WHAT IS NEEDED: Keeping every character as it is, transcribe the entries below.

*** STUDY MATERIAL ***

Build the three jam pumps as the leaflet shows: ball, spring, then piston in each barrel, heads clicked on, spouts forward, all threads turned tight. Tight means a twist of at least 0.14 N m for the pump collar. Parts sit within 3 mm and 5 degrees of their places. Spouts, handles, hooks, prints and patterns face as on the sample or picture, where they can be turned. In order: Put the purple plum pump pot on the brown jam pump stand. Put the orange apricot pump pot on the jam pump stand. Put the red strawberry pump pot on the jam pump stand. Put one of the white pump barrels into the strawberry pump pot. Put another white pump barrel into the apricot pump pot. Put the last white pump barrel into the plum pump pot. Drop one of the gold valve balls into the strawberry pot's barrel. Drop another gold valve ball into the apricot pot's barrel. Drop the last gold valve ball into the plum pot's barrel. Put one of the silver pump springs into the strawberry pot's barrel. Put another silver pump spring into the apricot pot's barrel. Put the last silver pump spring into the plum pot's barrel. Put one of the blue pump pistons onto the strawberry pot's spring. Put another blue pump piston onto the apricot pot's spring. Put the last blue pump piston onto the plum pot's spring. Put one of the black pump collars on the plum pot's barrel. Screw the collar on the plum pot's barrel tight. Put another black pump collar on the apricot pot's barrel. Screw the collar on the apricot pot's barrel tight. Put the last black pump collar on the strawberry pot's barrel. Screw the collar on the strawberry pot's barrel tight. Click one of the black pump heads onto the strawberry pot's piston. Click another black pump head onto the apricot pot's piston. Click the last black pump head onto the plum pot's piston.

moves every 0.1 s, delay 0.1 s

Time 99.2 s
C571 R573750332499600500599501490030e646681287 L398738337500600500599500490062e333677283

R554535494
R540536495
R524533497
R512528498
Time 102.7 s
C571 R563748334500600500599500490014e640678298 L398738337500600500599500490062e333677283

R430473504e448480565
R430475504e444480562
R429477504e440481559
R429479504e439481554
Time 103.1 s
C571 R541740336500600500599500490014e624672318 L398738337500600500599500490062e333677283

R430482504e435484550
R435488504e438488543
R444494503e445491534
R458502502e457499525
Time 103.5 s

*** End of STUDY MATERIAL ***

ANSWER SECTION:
Build the three jam pumps as the leaflet shows: ball, spring, then piston in each barrel, heads clicked on, spouts forward, all threads turned tight. Tight means a twist of at least 0.14 N m for the pump collar. Parts sit within 3 mm and 5 degrees of their places. Spouts, handles, hooks, prints and patterns face as on the sample or picture, where they can be turned. In order: Put the purple plum pump pot on the brown jam pump stand. Put the orange apricot pump pot on the jam pump stand. Put the red strawberry pump pot on the jam pump stand. Put one of the white pump barrels into the strawberry pump pot. Put another white pump barrel into the apricot pump pot. Put the last white pump barrel into the plum pump pot. Drop one of the gold valve balls into the strawberry pot's barrel. Drop another gold valve ball into the apricot pot's barrel. Drop the last gold valve ball into the plum pot's barrel. Put one of the silver pump springs into the strawberry pot's barrel. Put another silver pump spring into the apricot pot's barrel. Put the last silver pump spring into the plum pot's barrel. Put one of the blue pump pistons onto the strawberry pot's spring. Put another blue pump piston onto the apricot pot's spring. Put the last blue pump piston onto the plum pot's spring. Put one of the black pump collars on the plum pot's barrel. Screw the collar on the plum pot's barrel tight. Put another black pump collar on the apricot pot's barrel. Screw the collar on the apricot pot's barrel tight. Put the last black pump collar on the strawberry pot's barrel. Screw the collar on the strawberry pot's barrel tight. Click one of the black pump heads onto the strawberry pot's piston. Click another black pump head onto the apricot pot's piston. Click the last black pump head onto the plum pot's piston.

moves every 0.1 s, delay 0.1 s

Time 99.2 s
C571 R573750332499600500599501490030e646681287 L398738337500600500599500490062e333677283

R554535494
R540536495
R524533497
R512528498
Time 102.7 s
C571 R563748334500600500599500490014e640678298 L398738337500600500599500490062e333677283

R430473504e448480565
R430475504e444480562
R429477504e440481559
R429479504e439481554
Time 103.1 s
C571 R541740336500600500599500490014e624672318 L398738337500600500599500490062e333677283

R430482504e435484550
R435488504e438488543
R444494503e445491534
R458502502e457499525
Time 103.5 s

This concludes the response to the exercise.